Wegen des oft schwer zu durchschauenden Angebots auch bei nachhaltigen Aktien, Fonds etc. tummeln sich hier die verschiedensten Ratgeber: Banken, Börsenbriefe und weitere Berater. Manche davon scheinen auch sehr eigene Interesse zu verfolgen. Da ist es gut und hilfreich, dass sich Tester wie die Stiftung Warentest, die Verbraucherzentralen, Zeitungen, Zeitschriften, Spezialmagazine und weitere ÖR-Medien des Themas annehmen.
Sie können sich natürlich auch unabhängig davon auf bestimmte Trends wie Wasserstoff oder E-Autos konzentrieren – so hat z.B. der US-E-Autobauer Rivian kürzlich einen beeindruckenden Börsenstart hingelegt –, aber das ist mit viel Informationsarbeit und Zeit verbunden.
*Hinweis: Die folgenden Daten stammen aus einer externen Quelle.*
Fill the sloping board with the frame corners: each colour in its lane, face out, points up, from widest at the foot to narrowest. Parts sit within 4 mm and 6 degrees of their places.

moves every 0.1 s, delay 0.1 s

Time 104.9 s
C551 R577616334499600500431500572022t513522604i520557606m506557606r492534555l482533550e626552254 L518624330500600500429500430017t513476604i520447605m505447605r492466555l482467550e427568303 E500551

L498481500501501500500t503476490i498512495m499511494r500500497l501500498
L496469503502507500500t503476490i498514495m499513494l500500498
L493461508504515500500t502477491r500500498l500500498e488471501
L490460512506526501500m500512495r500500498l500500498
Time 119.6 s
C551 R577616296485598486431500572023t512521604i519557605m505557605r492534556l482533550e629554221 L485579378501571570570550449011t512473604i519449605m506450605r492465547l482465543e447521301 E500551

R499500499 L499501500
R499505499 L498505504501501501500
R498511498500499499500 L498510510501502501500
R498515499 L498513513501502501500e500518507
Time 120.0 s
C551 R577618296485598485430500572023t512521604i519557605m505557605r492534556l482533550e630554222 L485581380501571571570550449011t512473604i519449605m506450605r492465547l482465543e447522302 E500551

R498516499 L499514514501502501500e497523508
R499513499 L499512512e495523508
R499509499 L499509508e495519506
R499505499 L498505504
Und das Risiko ist hoch.
Bei aller möglichen Beratung: Letztlich müssen Sie allein entscheiden, was zu ihrer finanziellen, steuerlichen und Lebenssituation passt. Wir wünschen Ihnen jedenfalls ein glückliches Händchen, frohe Weihnachten und einen guten Jahreswechsel.
* Disclaimer: Die hier publizierten Informationen und Erklärungen zu Anlagemöglichkeiten dienen ausschließlich der Information und stellen weder ein Angebot noch eine Aufforderung zum Kauf oder Verkauf dar. Eine Garantie für das Eintreten möglicher Erfolge/Gewinne bei den Investitionen kann daher nicht übernommen werden, noch können Verluste ausgeschlossen werden. Für die Richtigkeit der Informationen auf den hier verlinkten Websites wird von uns keine Gewähr übernommen.